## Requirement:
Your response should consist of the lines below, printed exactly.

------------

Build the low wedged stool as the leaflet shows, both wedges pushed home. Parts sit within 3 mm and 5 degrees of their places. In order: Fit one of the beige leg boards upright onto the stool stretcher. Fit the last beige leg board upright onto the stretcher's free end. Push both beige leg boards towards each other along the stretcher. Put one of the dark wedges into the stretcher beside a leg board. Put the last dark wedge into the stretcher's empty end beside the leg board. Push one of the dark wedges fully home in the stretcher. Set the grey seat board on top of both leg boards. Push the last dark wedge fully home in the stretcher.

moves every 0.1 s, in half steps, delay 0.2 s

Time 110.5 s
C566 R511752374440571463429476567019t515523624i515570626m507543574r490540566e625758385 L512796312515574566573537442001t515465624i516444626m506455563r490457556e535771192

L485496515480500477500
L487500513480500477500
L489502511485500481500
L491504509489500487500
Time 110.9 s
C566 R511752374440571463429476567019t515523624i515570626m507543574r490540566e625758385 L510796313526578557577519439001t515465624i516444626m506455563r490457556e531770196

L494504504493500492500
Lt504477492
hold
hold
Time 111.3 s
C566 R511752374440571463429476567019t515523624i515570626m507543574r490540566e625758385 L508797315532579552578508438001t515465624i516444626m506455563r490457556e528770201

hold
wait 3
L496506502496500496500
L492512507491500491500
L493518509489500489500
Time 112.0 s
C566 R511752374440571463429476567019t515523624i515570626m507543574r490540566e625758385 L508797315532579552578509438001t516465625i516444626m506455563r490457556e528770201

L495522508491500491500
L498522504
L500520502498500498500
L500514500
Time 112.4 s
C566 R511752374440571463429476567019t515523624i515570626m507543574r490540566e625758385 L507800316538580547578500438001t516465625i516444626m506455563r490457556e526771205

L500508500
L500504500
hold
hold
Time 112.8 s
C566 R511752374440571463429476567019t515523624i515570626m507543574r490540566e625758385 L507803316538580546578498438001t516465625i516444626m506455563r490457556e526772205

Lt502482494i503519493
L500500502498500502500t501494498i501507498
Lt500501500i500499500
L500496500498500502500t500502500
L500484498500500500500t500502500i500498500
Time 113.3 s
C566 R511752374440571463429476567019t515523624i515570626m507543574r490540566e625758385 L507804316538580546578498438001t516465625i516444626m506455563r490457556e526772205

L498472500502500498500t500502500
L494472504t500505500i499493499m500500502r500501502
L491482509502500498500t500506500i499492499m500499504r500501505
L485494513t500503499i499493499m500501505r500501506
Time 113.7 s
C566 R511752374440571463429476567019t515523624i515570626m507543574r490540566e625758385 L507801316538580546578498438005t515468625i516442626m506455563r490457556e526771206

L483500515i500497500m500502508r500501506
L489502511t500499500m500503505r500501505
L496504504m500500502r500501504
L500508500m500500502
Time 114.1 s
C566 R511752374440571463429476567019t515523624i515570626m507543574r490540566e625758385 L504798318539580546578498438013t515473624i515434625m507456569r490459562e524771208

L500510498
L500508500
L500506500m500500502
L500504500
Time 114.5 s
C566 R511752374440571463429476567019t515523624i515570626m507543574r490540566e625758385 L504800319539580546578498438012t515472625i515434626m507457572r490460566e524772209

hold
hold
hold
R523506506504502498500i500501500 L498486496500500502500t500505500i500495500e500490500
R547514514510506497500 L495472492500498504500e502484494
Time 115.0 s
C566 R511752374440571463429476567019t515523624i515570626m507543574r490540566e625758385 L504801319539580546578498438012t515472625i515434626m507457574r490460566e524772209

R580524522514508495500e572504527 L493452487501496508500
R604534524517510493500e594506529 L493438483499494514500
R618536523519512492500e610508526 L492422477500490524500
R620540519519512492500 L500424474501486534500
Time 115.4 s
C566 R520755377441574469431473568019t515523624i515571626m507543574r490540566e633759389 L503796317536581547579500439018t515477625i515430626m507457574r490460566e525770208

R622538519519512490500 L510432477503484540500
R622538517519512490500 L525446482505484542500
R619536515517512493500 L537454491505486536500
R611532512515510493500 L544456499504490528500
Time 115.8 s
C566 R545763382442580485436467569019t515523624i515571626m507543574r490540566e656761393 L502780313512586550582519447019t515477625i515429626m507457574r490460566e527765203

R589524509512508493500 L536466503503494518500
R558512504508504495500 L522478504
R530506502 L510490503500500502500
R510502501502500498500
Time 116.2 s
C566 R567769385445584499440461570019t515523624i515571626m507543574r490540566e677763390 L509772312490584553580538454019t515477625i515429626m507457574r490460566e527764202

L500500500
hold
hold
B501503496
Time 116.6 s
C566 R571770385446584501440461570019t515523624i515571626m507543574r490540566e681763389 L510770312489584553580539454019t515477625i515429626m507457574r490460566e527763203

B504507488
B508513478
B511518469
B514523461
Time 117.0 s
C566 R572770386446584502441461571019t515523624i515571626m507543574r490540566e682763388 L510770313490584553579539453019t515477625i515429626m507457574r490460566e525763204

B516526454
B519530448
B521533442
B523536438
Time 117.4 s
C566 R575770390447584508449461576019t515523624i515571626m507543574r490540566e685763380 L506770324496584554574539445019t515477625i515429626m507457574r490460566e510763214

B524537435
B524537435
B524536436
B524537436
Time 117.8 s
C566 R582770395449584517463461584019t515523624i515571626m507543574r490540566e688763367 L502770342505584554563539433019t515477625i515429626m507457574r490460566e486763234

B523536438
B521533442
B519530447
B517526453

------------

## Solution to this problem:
Build the low wedged stool as the leaflet shows, both wedges pushed home. Parts sit within 3 mm and 5 degrees of their places. In order: Fit one of the beige leg boards upright onto the stool stretcher. Fit the last beige leg board upright onto the stretcher's free end. Push both beige leg boards towards each other along the stretcher. Put one of the dark wedges into the stretcher beside a leg board. Put the last dark wedge into the stretcher's empty end beside the leg board. Push one of the dark wedges fully home in the stretcher. Set the grey seat board on top of both leg boards. Push the last dark wedge fully home in the stretcher.

moves every 0.1 s, in half steps, delay 0.2 s

Time 110.5 s
C566 R511752374440571463429476567019t515523624i515570626m507543574r490540566e625758385 L512796312515574566573537442001t515465624i516444626m506455563r490457556e535771192

L485496515480500477500
L487500513480500477500
L489502511485500481500
L491504509489500487500
Time 110.9 s
C566 R511752374440571463429476567019t515523624i515570626m507543574r490540566e625758385 L510796313526578557577519439001t515465624i516444626m506455563r490457556e531770196

L494504504493500492500
Lt504477492
hold
hold
Time 111.3 s
C566 R511752374440571463429476567019t515523624i515570626m507543574r490540566e625758385 L508797315532579552578508438001t515465624i516444626m506455563r490457556e528770201

hold
wait 3
L496506502496500496500
L492512507491500491500
L493518509489500489500
Time 112.0 s
C566 R511752374440571463429476567019t515523624i515570626m507543574r490540566e625758385 L508797315532579552578509438001t516465625i516444626m506455563r490457556e528770201

L495522508491500491500
L498522504
L500520502498500498500
L500514500
Time 112.4 s
C566 R511752374440571463429476567019t515523624i515570626m507543574r490540566e625758385 L507800316538580547578500438001t516465625i516444626m506455563r490457556e526771205

L500508500
L500504500
hold
hold
Time 112.8 s
C566 R511752374440571463429476567019t515523624i515570626m507543574r490540566e625758385 L507803316538580546578498438001t516465625i516444626m506455563r490457556e526772205

Lt502482494i503519493
L500500502498500502500t501494498i501507498
Lt500501500i500499500
L500496500498500502500t500502500
L500484498500500500500t500502500i500498500
Time 113.3 s
C566 R511752374440571463429476567019t515523624i515570626m507543574r490540566e625758385 L507804316538580546578498438001t516465625i516444626m506455563r490457556e526772205

L498472500502500498500t500502500
L494472504t500505500i499493499m500500502r500501502
L491482509502500498500t500506500i499492499m500499504r500501505
L485494513t500503499i499493499m500501505r500501506
Time 113.7 s
C566 R511752374440571463429476567019t515523624i515570626m507543574r490540566e625758385 L507801316538580546578498438005t515468625i516442626m506455563r490457556e526771206

L483500515i500497500m500502508r500501506
L489502511t500499500m500503505r500501505
L496504504m500500502r500501504
L500508500m500500502
Time 114.1 s
C566 R511752374440571463429476567019t515523624i515570626m507543574r490540566e625758385 L504798318539580546578498438013t515473624i515434625m507456569r490459562e524771208

L500510498
L500508500
L500506500m500500502
L500504500
Time 114.5 s
C566 R511752374440571463429476567019t515523624i515570626m507543574r490540566e625758385 L504800319539580546578498438012t515472625i515434626m507457572r490460566e524772209

hold
hold
hold
R523506506504502498500i500501500 L498486496500500502500t500505500i500495500e500490500
R547514514510506497500 L495472492500498504500e502484494
Time 115.0 s
C566 R511752374440571463429476567019t515523624i515570626m507543574r490540566e625758385 L504801319539580546578498438012t515472625i515434626m507457574r490460566e524772209

R580524522514508495500e572504527 L493452487501496508500
R604534524517510493500e594506529 L493438483499494514500
R618536523519512492500e610508526 L492422477500490524500
R620540519519512492500 L500424474501486534500
Time 115.4 s
C566 R520755377441574469431473568019t515523624i515571626m507543574r490540566e633759389 L503796317536581547579500439018t515477625i515430626m507457574r490460566e525770208

R622538519519512490500 L510432477503484540500
R622538517519512490500 L525446482505484542500
R619536515517512493500 L537454491505486536500
R611532512515510493500 L544456499504490528500
Time 115.8 s
C566 R545763382442580485436467569019t515523624i515571626m507543574r490540566e656761393 L502780313512586550582519447019t515477625i515429626m507457574r490460566e527765203

R589524509512508493500 L536466503503494518500
R558512504508504495500 L522478504
R530506502 L510490503500500502500
R510502501502500498500
Time 116.2 s
C566 R567769385445584499440461570019t515523624i515571626m507543574r490540566e677763390 L509772312490584553580538454019t515477625i515429626m507457574r490460566e527764202

L500500500
hold
hold
B501503496
Time 116.6 s
C566 R571770385446584501440461570019t515523624i515571626m507543574r490540566e681763389 L510770312489584553580539454019t515477625i515429626m507457574r490460566e527763203

B504507488
B508513478
B511518469
B514523461
Time 117.0 s
C566 R572770386446584502441461571019t515523624i515571626m507543574r490540566e682763388 L510770313490584553579539453019t515477625i515429626m507457574r490460566e525763204

B516526454
B519530448
B521533442
B523536438
Time 117.4 s
C566 R575770390447584508449461576019t515523624i515571626m507543574r490540566e685763380 L506770324496584554574539445019t515477625i515429626m507457574r490460566e510763214

B524537435
B524537435
B524536436
B524537436
Time 117.8 s
C566 R582770395449584517463461584019t515523624i515571626m507543574r490540566e688763367 L502770342505584554563539433019t515477625i515429626m507457574r490460566e486763234

B523536438
B521533442
B519530447
B517526453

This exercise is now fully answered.